Александр хотел ответить, но, к его удивлению, у него не нашлось нужных слов. В словах этого большевистского фанатика было столько силы убеждения, что было непонятно, откуда эта сила, почему эта сила у него, неграмотного и оборванного, а не у таких как сам Алекандр, образованных, грамотных, умных. Он пристально всмотрелся в сидящего рядом Волкова, силясь разглядеть в нем нечто необыкновенное, некую печать сверхчеловека, но во тьме виделся лишь неясный силуэт. Александр вздохнул и сделал попытку приподняться.

-Шибко болит? - спросил Волков, и в голосе его прозвучала искренняя забота.

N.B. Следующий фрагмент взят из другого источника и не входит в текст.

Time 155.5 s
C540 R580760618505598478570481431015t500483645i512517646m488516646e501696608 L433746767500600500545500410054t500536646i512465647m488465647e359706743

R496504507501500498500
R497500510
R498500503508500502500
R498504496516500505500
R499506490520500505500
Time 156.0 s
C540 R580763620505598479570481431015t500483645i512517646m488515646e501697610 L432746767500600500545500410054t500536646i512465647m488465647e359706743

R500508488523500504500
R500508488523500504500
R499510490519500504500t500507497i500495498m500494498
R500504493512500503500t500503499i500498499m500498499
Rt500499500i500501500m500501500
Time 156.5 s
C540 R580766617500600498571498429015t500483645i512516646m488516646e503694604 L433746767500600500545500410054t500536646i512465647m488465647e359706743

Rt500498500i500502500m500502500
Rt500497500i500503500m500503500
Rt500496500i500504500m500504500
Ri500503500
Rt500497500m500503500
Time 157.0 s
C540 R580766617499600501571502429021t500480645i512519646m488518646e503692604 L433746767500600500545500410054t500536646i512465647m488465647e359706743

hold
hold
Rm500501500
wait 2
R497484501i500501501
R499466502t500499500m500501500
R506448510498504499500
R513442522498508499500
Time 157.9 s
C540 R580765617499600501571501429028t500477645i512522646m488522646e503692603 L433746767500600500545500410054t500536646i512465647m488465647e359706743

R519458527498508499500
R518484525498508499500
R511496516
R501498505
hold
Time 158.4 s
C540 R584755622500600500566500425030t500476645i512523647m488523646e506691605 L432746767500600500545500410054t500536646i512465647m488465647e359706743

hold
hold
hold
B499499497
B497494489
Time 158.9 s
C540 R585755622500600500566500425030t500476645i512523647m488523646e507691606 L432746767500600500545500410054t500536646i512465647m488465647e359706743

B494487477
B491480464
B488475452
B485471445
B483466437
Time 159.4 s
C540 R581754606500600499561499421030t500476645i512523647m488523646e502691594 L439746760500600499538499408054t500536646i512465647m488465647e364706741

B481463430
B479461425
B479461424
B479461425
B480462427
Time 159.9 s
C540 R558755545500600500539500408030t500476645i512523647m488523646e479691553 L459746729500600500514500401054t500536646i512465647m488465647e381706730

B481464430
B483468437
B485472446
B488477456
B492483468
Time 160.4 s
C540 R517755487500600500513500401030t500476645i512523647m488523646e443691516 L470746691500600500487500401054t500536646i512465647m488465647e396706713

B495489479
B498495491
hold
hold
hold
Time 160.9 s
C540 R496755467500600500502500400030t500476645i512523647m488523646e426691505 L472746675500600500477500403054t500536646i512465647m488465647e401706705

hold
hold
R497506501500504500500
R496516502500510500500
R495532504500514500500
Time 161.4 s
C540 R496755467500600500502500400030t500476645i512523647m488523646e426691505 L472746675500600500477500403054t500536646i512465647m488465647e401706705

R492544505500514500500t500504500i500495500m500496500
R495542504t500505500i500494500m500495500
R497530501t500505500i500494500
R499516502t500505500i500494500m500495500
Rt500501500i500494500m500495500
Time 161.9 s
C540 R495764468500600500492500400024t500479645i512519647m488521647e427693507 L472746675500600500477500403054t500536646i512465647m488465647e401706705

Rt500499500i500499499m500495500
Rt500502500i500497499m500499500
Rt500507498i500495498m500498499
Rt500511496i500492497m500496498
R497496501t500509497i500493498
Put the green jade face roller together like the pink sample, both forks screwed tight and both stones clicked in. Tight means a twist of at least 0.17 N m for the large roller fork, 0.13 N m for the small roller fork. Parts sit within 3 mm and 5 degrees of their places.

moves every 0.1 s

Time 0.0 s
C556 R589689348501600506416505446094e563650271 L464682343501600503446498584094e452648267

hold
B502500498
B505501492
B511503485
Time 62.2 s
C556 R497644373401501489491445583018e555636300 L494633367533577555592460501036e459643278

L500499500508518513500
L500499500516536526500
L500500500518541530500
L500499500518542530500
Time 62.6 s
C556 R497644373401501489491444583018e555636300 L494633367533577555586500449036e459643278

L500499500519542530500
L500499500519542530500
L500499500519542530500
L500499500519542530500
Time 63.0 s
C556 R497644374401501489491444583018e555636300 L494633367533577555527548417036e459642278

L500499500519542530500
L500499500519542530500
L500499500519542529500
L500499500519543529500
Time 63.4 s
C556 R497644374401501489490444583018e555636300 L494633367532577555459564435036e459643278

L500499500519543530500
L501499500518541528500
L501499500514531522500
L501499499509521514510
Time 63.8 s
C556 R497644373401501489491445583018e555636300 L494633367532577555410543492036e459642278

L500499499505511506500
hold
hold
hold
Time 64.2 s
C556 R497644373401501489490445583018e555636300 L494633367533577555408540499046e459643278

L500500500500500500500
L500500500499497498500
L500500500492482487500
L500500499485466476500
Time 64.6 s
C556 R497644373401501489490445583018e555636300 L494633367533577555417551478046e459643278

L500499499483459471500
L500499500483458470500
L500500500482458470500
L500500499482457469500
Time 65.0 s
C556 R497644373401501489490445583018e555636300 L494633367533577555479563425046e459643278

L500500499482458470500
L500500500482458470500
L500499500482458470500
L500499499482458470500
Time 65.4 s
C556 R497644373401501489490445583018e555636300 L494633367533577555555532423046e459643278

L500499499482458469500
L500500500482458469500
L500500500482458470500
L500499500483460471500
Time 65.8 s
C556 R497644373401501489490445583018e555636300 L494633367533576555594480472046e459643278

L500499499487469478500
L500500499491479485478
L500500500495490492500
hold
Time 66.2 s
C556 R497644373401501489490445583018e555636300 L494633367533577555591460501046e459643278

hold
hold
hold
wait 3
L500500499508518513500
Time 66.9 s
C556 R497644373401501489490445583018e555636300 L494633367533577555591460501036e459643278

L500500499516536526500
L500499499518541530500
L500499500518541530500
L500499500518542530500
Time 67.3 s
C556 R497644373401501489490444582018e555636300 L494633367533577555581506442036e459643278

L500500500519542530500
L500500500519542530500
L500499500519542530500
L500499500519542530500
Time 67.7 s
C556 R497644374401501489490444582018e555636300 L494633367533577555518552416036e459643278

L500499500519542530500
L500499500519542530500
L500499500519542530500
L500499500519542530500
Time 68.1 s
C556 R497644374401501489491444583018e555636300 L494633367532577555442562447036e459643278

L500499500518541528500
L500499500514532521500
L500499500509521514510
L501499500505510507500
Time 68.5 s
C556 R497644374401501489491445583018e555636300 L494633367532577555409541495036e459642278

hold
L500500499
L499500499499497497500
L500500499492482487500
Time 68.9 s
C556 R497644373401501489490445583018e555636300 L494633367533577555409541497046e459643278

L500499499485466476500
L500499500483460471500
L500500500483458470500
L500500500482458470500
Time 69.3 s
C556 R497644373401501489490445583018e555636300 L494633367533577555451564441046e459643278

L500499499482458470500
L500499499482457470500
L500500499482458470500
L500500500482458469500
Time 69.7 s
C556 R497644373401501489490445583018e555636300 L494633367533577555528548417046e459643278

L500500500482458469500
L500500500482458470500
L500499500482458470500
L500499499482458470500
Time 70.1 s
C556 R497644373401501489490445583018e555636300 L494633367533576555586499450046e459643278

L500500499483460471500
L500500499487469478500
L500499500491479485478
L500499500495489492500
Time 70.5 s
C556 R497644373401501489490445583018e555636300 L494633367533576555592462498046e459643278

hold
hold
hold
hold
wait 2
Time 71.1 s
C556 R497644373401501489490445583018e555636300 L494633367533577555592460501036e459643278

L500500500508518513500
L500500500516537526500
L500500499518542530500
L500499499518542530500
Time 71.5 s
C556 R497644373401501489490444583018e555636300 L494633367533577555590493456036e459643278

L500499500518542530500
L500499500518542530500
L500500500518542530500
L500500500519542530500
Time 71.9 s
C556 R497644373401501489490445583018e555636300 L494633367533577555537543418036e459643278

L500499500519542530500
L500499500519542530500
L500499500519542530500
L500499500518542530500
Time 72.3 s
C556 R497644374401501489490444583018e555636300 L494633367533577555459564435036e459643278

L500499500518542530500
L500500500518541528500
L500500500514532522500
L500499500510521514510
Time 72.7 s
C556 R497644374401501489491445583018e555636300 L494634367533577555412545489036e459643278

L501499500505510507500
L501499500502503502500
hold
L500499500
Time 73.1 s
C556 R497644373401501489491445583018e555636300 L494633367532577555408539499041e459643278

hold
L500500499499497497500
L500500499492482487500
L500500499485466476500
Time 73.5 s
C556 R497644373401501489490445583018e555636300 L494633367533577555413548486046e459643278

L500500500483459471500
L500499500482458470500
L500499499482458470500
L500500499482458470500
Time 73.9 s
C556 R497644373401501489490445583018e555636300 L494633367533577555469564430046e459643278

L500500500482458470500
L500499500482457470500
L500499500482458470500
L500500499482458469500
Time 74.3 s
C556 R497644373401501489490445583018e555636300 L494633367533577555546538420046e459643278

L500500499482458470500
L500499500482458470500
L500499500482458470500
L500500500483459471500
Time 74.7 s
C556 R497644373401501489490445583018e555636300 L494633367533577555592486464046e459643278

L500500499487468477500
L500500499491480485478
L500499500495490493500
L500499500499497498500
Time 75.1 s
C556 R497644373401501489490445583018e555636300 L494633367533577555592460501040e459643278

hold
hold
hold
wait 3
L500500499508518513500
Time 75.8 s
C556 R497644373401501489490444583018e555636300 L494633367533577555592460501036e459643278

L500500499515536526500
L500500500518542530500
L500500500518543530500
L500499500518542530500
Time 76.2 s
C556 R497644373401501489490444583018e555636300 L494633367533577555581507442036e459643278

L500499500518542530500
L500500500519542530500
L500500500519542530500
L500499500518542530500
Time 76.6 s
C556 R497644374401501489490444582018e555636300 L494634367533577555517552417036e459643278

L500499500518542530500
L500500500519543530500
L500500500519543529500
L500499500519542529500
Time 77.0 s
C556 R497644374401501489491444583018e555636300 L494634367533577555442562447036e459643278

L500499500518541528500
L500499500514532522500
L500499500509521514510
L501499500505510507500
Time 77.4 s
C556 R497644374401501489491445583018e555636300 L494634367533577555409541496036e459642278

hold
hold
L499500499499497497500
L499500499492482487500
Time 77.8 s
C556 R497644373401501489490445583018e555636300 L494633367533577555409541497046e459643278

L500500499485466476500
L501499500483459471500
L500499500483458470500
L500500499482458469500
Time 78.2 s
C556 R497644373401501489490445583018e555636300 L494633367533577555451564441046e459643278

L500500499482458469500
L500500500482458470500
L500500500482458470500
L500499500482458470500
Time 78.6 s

-Болит, зараза. - признался Александр. -Хороший ты человек, наверное, комиссар, да только не бывать твоей мечте.

-Бывать, - совершенно незлобиво ответил Волков. -Ежели весь народ хочет новой жизни, так ему никто и ничто не помешает. С этою верою мы в бой идем, с нею и умирать буду.

-А ты знаешь, а мне польский поручик предложил с ними пойти.

-А ты чего?

-А что я? Я отказался. С вами мне не по пути, а с ними подавно.

-Гордый ты.

-Гордый. Каждый русский офицер имеет свою гордость за Родину.

-А есть она у тебя, эта Родина? Можеть мы на неё по разному смотрим?

-Нет, она у нас одна. Что у тебя, что у меня.

-Ну нет. Ты за ту бьешься, какая у помещика, да у царя была. А мы за ту, которая для трудового народу. Чуешь разницу?

В этот момент скрипнула дверь камеры и через дверной проем пролился коридорный свет. В этом свете Александр увидел, что в камере они не одни. Вместе с ними было еще два красноармейца, четверо солдат Белой армии, да несколько штатских лиц. Была среди них и женщина, лет сорока, с полным и заплаканным лицом.

-Выходи, собаки. - раздалось на ломаном русском, и все потянулись к выходу.

-Шевелись давай, курвы! - продолжал командовать невидимый голос.

-Ишь, раскомандовался, - сказал Александр достаточно громко и по-польски, выходя из камеры. И тут же получил увесистый удар в спину.

-Давай топай!

Подгоняемые бранью и прикладами винтовок, арестованные потянулись к выходу.

-Слушай, комиссар, - вдруг прошептал Александр. -А ты точно веришь, что все именно так и будет, счастливая жизнь, и благоденствие для каждого?

-Будет, - убежденно прошептал Волков. -Не могёт быть иначе, мы победим. С этой мыслей и помирать не страшно. А тебе что, боязно? А то возьми и согласись с энтим офицеришкой, пока еще не поздно

-Да пошёл ты! Комаровские всю жизнь даже не царю служили, хотя и это было, а Родине. Понимаешь ты это, комиссарская твоя башка? И перед каким-то пшеком, врагом России, падать на колени не буду. Не таким меня мать родила. Не таким меня воспитали. Родина, она у нас с тобой одна, иудой же быть по воле сердца и присяге не расположен.

-Разные у нас с тобой Родины, штабс-капитан.

-Одна она у нас с тобой, просто понимаем мы ее с тобой по-разному. А живем и умираем ради неё.

Волков хотел возразить, но в этот момент конвой и арестанты вышли на неширокий дворик. Кто-то из арестантов судорожно всхлипнул, готовый зарыдать, но, видимо, взял себя в руки. Было непонятно, кто это, из красноармейцев или из белых, да и неважно уже это было. Конвойные быстро и умело - видать не в первый раз - прикладами и пинками подогнали арестантов к каменной стене, выщербленной пулями. После чего посмеиваясь и весело о чем-то разговаривая, отошли на несколько шагов. Наступила гнетущая тишина.